La risoluzione di parte delle questioni oggetto di rinvio pregiudiziale, invero, passa per l’analisi del principio del legittimo affidamento4.
La Corte di Giustizia U.E., evidentemente, non ammette la possibilità di invocare tale principio nei confronti di un operatore di diritto privato (v., in tal senso, sentenza del 21 febbraio 2018, Kreuzmayr, C-628/16).
Cosicché il diritto, per un singolo, di avvalersi del beneficio del legittimo affidamento si estende, nel diritto dell’Unione, solo riguardo ad assicurazioni precise che gli siano state fornite da un’autorità pubblica.
Con la conseguenza che, alla luce di siffatta impostazione, “i singoli non potrebbero avvalersi del principio di tutela del legittimo affidamento nei confronti di una ‘banca ponte’, in quanto organismo di diritto privato, non dotato di alcuna prerogativa che esorbiti dal diritto comune, creato nell’ambito di provvedimenti di risanamento di un ente creditizio; di cui essi erano, inizialmente, clienti, al fine di azionare la responsabilità di detta banca ponte, a titolo degli obblighi precontrattuali e contrattuali connessi ai contratti, precedentemente conclusi, con detto ente creditizio.

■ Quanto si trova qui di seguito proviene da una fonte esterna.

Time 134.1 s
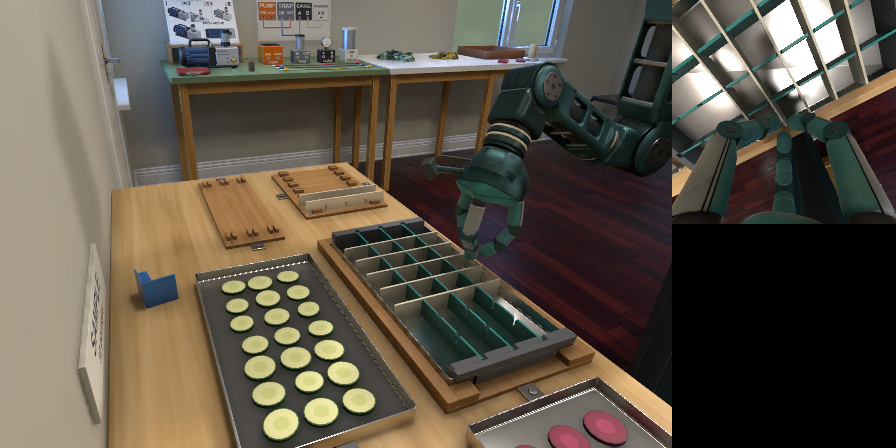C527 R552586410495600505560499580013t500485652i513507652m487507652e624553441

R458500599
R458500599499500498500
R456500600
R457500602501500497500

La mera circostanza che detto ente creditizio sia stato controllato temporaneamente da un’autorità pubblica, in vista della sua privatizzazione, non fa del medesimo ente creditizio, operante sul mercato concorrenziale dei servizi bancari e finanziari, un’autorità amministrativa nazionale”5 .

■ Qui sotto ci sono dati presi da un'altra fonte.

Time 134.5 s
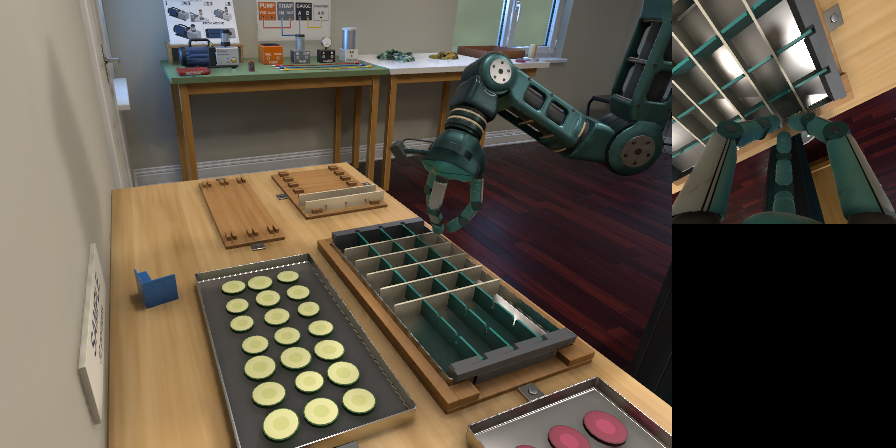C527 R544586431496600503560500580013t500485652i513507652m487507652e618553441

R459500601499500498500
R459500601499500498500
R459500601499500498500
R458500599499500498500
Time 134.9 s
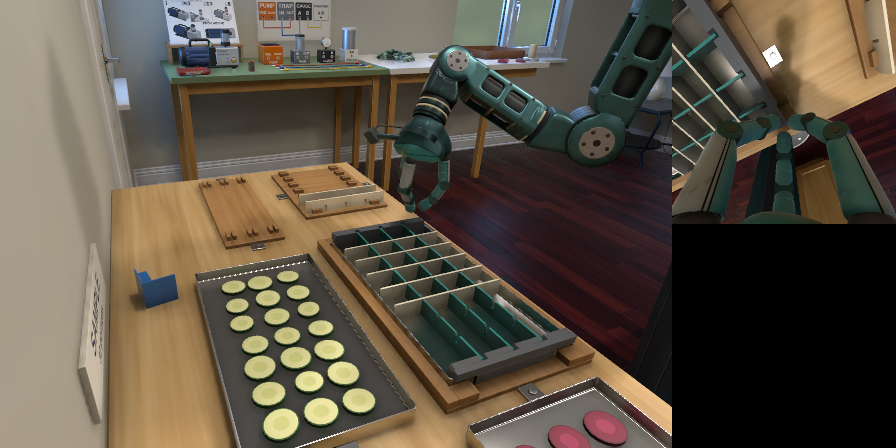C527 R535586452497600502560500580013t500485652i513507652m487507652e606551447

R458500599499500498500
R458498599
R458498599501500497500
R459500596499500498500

La risoluzione di altra parte delle questioni oggetto di rinvio pregiudiziale, di poi, passa per l’analisi dell’articolo 17, paragrafo 1, della Carta dei Diritti Fondamentali U.E.6
Secondo una giurisprudenza costante, la tutela dettata dall’art. 17, paragrafo 1 della CDFUE, verte su diritti aventi valore patrimoniale da cui deriva, con riguardo all’ordinamento giuridico interessato, una posizione giuridica acquisita, che consente l’esercizio autonomo di tali diritti da parte e a favore del loro titolare (v., in tal senso, sentenza del 10 luglio 2019, HOLD Alapkezelo, C-352/20).

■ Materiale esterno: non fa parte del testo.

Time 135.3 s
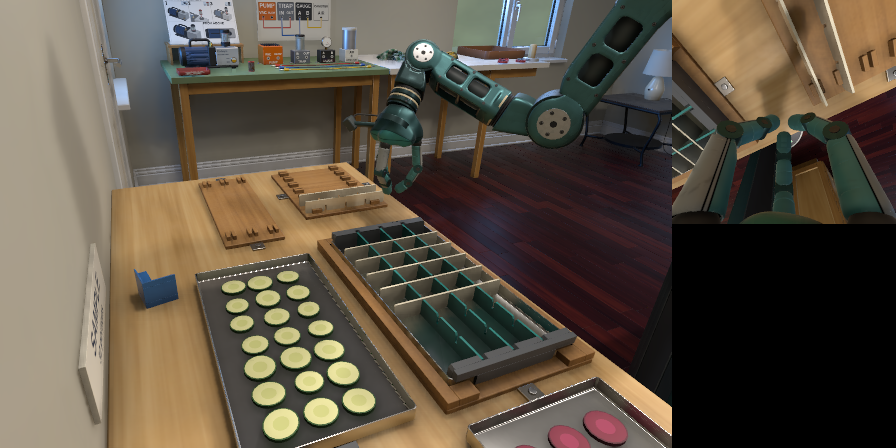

Di interessante rilievo risulta essere l’indagine casistica delle operazioni ricomprese sotto le tutele dell’articolo evocato.
La Corte, invero, ha riconosciuto che le “azioni e obbligazioni negoziabili sui mercati di capitali” costituiscano diritti, di tal genere, che possono beneficiare della tutela garantita dall’articolo 17, paragrafo 1, della CDFUE (v., in tal senso, sentenza del 5 maggio 2022, BPC Lux e a., C-83/20).
Per quanto riguarda, di poi, “l’obbligazione privilegiata acquisita dalla POSB”, sul “mercato secondario dei capitali”, oggetto del procedimento principale nella causa C-500/22, non vi è dubbio, alla luce della giurisprudenza, che una siffatta obbligazione privilegiata – in particolare in quanto comporta in linea di principio il pagamento di rendimenti obbligazionari annui, e, a termine, la restituzione del suo valore nominale – rivesta un valore patrimoniale, il quale conferisce al suo titolare una posizione giuridica acquisita; cui consegue un esercizio autonomo dei diritti che ne derivano.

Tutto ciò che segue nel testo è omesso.